Karthic Anitra, Orgil Zandantsetseg, Kalsotra Sidhant, Cugino Michelle, Durban Adelei, Tram Nguyen K, Rice-Weimer Julie, Willer Brittany L, D'Mello Ajay, Tobias Joseph D, Olbrecht Vanessa A
Department of Anesthesiology, Pain Medicine, Nationwide Children's Hospital, Columbus, Ohio, USA.
The Ohio State University College of Medicine, Columbus, Ohio, USA.
Paediatr Anaesth. 2025 Mar;35(3):239-248. doi: 10.1111/pan.15051. Epub 2024 Dec 5.
COVID-19 increases anesthetic risk in children, but understanding of complication differences by symptom presence and severity is limited. We hypothesized that symptomatic COVID-19+ children, especially with lower respiratory symptoms, would have higher perioperative complications than asymptomatic patients and that complications would be higher in all patients diagnosed < 6 days before anesthesia.
This single-center, retrospective cohort study reviewed records of children < 18 years old undergoing surgery with general anesthesia from March 1, 2020, to March 1, 2022, who tested COVID-19+. A total of 225 patients who tested positive ≤ 10 days before anesthesia were analyzed for the primary outcome, and an additional 298 patients who tested positive ≤ 21 days before anesthesia were analyzed for secondary outcomes. Data on demographics, comorbidities, vaccination, preoperative and perioperative care, complications, and mortality were collected. Primary outcome analysis used univariate regression; secondary outcome analysis used analysis of variance.

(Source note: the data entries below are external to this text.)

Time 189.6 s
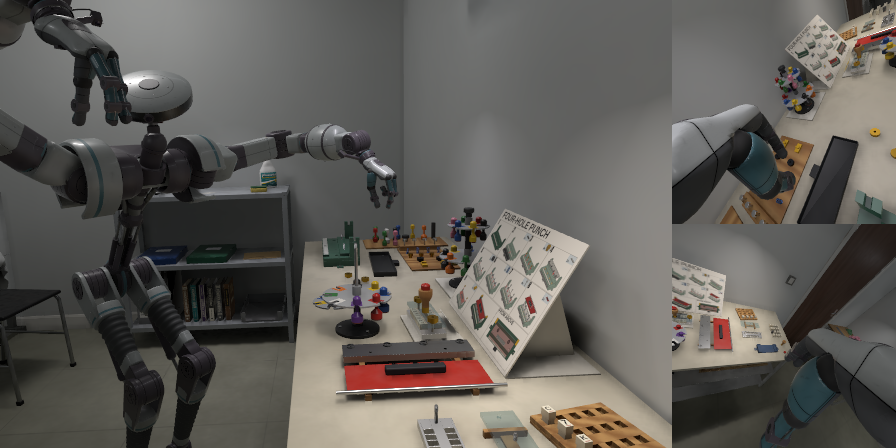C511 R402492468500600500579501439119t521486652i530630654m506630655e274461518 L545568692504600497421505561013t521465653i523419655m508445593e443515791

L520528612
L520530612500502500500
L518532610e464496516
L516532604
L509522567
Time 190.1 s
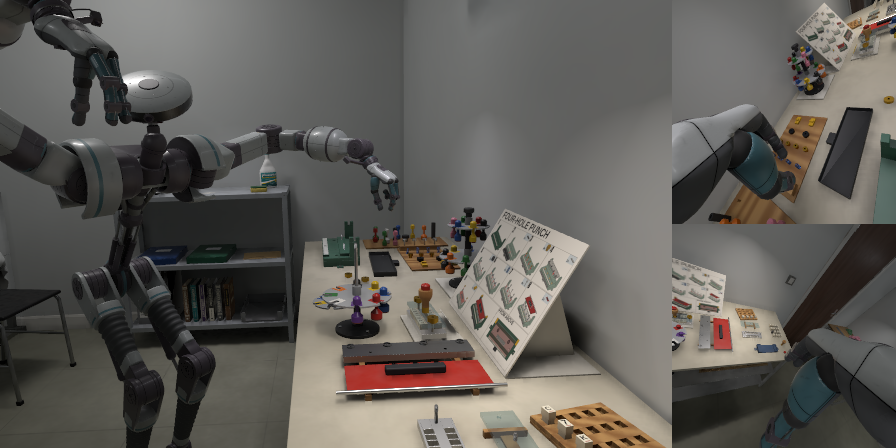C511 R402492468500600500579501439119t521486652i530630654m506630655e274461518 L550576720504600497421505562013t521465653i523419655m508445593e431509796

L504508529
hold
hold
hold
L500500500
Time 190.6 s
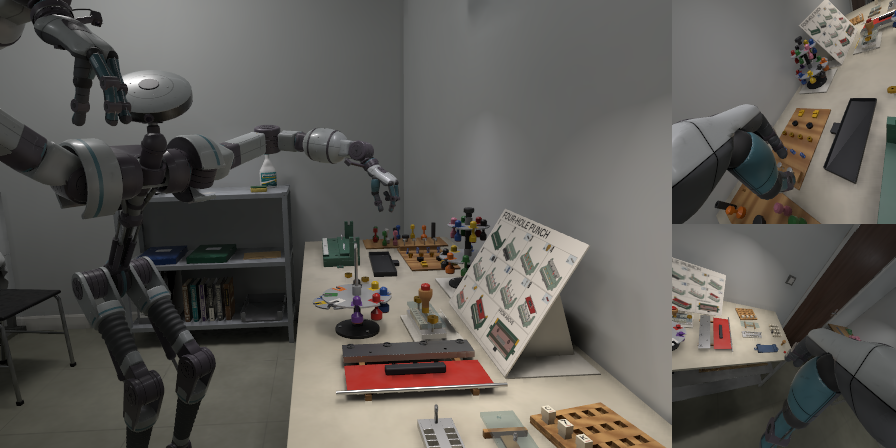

Primary Outcome: Symptomatic patients were more likely to experience postoperative respiratory complications (OR: 3.53, 1.18-10.6, p = 0.024), require postoperative medications (OR: 7.64, 2.29-25.51, p = 0.001), and require postoperative oxygen support (OR: 2.62, 1.19-5.79, p = 0.017) versus asymptomatic patients. Those with upper respiratory symptoms were less likely to require postoperative medications (OR: 0.1, 0.01-0.89, p = 0.039) and oxygen support (OR: 0.08, 0.01-0.45, p = 0.004) versus those with lower respiratory symptoms.
Patients testing COVID-19+ < 6 days before anesthesia had longer PACU stays (p < 0.001) and more postoperative respiratory complications (p = 0.001), medication use (p = 0.038), and oxygen use (p = 0.002) versus other groups.
Preoperative symptoms, especially of the lower respiratory tract, increased the risk for perioperative complications in children diagnosed with COVID-19 within 10 days of surgery.
The presence of symptoms, particularly of the lower respiratory tract, should be strongly considered in the shared decision-making process between providers and families when discussing the potential delay of procedures in the setting of COVID-19.
新型冠状病毒肺炎(COVID-19)增加了儿童麻醉风险,但对于根据症状的存在及严重程度区分并发症差异的了解有限。我们推测,有症状的COVID-19阳性儿童,尤其是有下呼吸道症状的儿童,围手术期并发症会高于无症状患者,且所有在麻醉前<6天确诊的患者并发症会更多。
这项单中心回顾性队列研究回顾了2020年3月1日至2022年3月1日接受全身麻醉手术的18岁以下COVID-19检测呈阳性儿童的记录。对总共225例在麻醉前≤10天检测呈阳性的患者进行主要结局分析,另外对298例在麻醉前≤21天检测呈阳性的患者进行次要结局分析。收集了人口统计学、合并症、疫苗接种、术前和围手术期护理、并发症及死亡率的数据。主要结局分析采用单变量回归;次要结局分析采用方差分析。
主要结局:有症状的患者术后发生呼吸并发症的可能性更高(比值比[OR]:3.53,1.18 - 10.6,p = 0.024),需要术后用药(OR:7.64,2.29 - 25.51,p = 0.001),以及需要术后氧疗支持(OR:2.62,1.19 - 5.79,p = 0.017),与无症状患者相比。与有下呼吸道症状的患者相比,有上呼吸道症状的患者术后需要用药(OR:0.1,0.01 - 0.89,p = 0.039)和氧疗支持(OR:0.08,0.01 - 0.45,p = 0.004)的可能性更低。
在麻醉前<6天检测COVID-19呈阳性的患者与其他组相比,术后在麻醉后恢复室(PACU)停留时间更长(p < 0.001),术后呼吸并发症更多(p = 0.001),用药(p = 0.038)和用氧(p = 0.002)更多。
术前症状,尤其是下呼吸道症状,增加了在手术10天内确诊COVID-19的儿童围手术期并发症的风险。
在COVID-19背景下讨论手术潜在延迟时,在医疗服务提供者与家庭之间的共同决策过程中,应充分考虑症状的存在,尤其是下呼吸道症状。